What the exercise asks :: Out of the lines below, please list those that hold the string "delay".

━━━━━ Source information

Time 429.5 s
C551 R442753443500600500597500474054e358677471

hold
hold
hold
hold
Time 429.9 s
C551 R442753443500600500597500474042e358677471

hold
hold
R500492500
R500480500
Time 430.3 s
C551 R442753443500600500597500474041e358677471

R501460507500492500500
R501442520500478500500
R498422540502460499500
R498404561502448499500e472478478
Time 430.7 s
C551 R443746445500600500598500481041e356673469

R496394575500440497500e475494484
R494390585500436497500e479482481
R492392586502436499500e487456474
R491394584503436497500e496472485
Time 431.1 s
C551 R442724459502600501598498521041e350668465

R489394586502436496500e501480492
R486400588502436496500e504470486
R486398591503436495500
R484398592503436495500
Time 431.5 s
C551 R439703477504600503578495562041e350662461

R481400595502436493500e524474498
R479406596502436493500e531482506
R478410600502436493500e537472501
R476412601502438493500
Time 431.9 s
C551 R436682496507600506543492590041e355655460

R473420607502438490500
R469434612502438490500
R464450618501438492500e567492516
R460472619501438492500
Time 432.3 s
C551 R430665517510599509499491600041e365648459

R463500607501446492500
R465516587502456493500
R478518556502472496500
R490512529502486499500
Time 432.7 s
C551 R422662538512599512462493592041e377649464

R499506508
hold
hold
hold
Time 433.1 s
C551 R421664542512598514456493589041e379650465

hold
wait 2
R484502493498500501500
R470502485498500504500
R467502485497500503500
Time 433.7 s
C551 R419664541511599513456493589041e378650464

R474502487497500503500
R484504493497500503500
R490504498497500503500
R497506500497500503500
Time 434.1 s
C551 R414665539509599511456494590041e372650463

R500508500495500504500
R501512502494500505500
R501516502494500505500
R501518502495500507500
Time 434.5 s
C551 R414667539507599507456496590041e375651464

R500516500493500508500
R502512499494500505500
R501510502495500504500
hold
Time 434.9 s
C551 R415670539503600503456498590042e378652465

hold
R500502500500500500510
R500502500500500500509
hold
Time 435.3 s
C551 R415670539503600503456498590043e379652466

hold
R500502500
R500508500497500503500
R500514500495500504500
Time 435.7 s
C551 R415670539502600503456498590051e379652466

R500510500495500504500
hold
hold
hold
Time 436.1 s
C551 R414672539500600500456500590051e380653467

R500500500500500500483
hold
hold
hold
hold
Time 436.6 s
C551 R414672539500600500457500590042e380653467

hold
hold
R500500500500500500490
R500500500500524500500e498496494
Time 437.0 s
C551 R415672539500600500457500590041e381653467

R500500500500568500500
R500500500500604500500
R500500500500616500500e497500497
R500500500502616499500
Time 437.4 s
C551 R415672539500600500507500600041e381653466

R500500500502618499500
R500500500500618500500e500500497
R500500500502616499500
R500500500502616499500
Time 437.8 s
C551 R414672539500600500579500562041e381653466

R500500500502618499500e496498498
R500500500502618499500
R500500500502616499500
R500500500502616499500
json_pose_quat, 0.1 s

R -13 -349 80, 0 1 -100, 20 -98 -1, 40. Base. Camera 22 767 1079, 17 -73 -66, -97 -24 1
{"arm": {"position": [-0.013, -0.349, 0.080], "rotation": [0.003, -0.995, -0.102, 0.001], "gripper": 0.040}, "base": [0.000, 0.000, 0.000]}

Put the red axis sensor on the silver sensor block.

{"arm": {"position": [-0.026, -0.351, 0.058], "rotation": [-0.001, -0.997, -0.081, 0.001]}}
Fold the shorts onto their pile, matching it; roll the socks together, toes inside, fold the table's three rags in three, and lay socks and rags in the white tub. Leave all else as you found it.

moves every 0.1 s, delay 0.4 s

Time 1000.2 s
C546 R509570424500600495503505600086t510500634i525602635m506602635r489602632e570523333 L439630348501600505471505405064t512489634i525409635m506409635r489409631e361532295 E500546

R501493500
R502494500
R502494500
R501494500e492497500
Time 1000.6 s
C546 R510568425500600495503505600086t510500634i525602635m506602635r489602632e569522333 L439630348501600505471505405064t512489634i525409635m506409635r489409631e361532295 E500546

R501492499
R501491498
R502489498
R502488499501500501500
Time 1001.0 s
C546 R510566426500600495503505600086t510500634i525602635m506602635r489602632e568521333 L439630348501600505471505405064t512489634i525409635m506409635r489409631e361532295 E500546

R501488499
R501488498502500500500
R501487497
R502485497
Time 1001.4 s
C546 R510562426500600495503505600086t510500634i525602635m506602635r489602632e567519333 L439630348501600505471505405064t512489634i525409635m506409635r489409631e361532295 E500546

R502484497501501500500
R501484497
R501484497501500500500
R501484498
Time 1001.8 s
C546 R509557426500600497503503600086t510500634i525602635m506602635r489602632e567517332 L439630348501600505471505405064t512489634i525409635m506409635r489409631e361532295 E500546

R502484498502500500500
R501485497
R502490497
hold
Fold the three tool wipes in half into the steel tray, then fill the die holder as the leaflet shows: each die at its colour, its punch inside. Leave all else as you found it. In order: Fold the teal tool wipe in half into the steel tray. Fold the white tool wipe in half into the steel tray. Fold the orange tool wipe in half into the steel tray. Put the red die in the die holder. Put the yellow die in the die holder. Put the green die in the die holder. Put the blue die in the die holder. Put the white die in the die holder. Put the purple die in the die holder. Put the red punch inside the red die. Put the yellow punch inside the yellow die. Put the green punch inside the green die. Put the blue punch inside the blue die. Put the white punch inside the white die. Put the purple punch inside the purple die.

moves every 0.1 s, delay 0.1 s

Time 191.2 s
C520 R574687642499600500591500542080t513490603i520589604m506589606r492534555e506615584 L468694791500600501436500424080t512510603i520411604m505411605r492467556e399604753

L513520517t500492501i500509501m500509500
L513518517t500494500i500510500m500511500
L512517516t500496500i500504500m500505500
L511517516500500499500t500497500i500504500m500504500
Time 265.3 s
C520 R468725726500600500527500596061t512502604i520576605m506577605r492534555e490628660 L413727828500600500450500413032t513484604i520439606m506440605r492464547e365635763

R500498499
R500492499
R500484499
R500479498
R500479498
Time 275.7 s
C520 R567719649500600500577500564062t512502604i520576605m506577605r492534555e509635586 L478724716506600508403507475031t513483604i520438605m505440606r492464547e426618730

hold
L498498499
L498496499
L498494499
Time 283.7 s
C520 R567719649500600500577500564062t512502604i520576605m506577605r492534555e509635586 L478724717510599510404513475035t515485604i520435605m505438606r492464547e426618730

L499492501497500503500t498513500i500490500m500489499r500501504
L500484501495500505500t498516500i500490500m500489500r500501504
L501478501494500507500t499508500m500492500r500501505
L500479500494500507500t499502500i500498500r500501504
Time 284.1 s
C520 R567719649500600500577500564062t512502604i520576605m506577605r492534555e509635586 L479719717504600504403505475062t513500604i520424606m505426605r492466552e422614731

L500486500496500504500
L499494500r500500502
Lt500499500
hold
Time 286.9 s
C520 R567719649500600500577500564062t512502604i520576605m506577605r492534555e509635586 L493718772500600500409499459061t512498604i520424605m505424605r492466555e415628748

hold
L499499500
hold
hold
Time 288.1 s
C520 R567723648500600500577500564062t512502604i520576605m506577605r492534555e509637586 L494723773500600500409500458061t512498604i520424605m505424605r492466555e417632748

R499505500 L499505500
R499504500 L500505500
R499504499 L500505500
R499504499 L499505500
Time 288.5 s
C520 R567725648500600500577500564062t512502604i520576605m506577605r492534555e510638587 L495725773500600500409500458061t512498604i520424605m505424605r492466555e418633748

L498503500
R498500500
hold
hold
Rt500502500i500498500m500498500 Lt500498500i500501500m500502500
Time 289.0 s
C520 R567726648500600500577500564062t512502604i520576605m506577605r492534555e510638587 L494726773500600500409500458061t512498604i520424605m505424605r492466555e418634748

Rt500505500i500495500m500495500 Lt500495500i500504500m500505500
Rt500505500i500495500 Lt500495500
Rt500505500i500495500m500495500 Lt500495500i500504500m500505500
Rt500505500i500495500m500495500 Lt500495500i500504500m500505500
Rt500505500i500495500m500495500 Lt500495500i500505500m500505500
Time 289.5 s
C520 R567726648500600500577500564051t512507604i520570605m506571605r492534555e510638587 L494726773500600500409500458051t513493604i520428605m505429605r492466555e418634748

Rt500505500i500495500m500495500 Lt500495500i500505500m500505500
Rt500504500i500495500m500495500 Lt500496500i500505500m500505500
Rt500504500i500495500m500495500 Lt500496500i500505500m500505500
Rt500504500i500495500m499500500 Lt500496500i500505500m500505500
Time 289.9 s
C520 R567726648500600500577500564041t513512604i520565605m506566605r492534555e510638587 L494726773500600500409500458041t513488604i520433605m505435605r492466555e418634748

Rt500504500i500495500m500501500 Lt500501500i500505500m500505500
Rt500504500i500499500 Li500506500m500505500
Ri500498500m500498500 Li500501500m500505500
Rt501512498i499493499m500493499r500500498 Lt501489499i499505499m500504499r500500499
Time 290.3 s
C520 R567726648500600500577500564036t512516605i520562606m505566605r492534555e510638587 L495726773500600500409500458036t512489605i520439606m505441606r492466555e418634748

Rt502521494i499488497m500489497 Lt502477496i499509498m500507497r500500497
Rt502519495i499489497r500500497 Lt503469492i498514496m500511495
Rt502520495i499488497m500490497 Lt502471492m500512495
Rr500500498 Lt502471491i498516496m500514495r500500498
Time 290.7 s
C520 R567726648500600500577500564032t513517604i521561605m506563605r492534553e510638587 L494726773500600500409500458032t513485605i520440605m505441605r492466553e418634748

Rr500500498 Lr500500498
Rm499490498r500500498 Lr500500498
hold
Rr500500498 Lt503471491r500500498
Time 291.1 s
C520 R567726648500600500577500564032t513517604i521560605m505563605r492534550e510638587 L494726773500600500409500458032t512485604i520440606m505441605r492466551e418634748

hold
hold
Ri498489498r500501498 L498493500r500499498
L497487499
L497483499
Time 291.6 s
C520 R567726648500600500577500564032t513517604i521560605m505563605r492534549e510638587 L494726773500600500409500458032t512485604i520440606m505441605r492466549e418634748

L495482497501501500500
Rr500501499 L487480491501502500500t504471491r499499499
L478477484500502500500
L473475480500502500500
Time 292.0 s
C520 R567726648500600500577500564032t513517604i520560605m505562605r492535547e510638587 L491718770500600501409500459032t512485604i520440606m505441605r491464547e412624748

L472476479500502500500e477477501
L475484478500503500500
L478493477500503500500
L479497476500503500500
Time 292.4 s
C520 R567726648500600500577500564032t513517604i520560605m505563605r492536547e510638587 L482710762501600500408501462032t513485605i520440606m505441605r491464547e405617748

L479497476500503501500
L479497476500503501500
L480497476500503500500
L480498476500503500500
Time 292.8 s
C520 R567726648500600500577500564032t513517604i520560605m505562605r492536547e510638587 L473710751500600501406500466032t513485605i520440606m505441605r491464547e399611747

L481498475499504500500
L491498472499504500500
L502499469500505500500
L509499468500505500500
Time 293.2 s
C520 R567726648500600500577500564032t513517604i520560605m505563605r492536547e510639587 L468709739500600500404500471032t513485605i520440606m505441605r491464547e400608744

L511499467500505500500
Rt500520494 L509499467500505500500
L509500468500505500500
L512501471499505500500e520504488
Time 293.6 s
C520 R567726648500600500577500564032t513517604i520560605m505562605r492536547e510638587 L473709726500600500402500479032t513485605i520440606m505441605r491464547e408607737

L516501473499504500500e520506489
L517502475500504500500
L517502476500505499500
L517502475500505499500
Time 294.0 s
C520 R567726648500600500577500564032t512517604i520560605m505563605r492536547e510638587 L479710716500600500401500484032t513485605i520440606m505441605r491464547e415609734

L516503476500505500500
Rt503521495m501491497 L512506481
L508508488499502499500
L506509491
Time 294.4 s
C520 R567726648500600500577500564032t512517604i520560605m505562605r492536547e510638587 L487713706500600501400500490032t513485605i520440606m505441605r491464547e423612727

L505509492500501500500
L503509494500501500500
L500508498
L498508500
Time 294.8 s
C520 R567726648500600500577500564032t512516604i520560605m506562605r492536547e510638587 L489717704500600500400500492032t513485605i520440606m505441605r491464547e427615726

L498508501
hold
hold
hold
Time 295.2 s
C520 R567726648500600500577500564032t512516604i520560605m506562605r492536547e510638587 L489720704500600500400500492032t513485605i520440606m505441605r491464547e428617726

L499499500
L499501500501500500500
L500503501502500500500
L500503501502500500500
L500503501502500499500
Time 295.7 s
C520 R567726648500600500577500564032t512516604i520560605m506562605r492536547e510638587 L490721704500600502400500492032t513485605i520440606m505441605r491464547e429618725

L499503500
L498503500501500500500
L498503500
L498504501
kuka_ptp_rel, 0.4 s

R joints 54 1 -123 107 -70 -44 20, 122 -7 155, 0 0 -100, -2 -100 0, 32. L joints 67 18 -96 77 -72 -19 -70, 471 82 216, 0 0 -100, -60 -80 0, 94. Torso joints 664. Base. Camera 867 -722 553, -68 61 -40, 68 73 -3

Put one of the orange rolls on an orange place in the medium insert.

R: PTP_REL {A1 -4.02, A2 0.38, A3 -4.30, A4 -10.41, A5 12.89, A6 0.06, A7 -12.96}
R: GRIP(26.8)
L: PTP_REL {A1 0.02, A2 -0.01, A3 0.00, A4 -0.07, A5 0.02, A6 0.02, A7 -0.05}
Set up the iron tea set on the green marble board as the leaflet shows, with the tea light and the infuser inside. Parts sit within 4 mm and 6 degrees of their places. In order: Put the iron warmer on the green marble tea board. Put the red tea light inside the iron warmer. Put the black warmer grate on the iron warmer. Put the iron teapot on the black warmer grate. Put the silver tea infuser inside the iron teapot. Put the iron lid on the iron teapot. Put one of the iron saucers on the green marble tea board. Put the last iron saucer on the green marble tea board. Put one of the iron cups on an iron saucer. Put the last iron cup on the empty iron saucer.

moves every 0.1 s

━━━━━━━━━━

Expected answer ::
moves every 0.1 s, delay 0.4 s
moves every 0.1 s, delay 0.1 s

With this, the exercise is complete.